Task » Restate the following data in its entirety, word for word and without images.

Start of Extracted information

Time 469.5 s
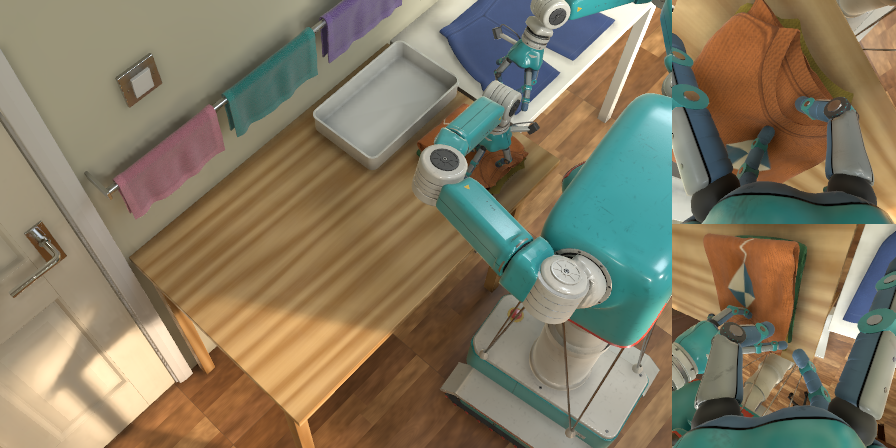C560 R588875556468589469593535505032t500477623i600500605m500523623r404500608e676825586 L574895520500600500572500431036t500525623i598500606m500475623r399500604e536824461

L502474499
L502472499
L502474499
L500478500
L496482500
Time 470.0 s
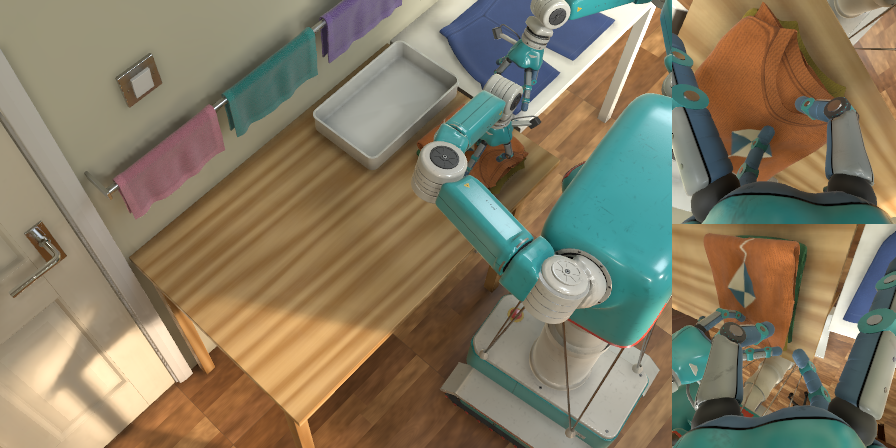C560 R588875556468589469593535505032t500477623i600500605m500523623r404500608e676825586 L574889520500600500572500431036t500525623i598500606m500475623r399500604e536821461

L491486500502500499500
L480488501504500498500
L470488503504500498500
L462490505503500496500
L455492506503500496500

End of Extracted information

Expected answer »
Time 469.5 s
C560 R588875556468589469593535505032t500477623i600500605m500523623r404500608e676825586 L574895520500600500572500431036t500525623i598500606m500475623r399500604e536824461

L502474499
L502472499
L502474499
L500478500
L496482500
Time 470.0 s
C560 R588875556468589469593535505032t500477623i600500605m500523623r404500608e676825586 L574889520500600500572500431036t500525623i598500606m500475623r399500604e536821461

L491486500502500499500
L480488501504500498500
L470488503504500498500
L462490505503500496500
L455492506503500496500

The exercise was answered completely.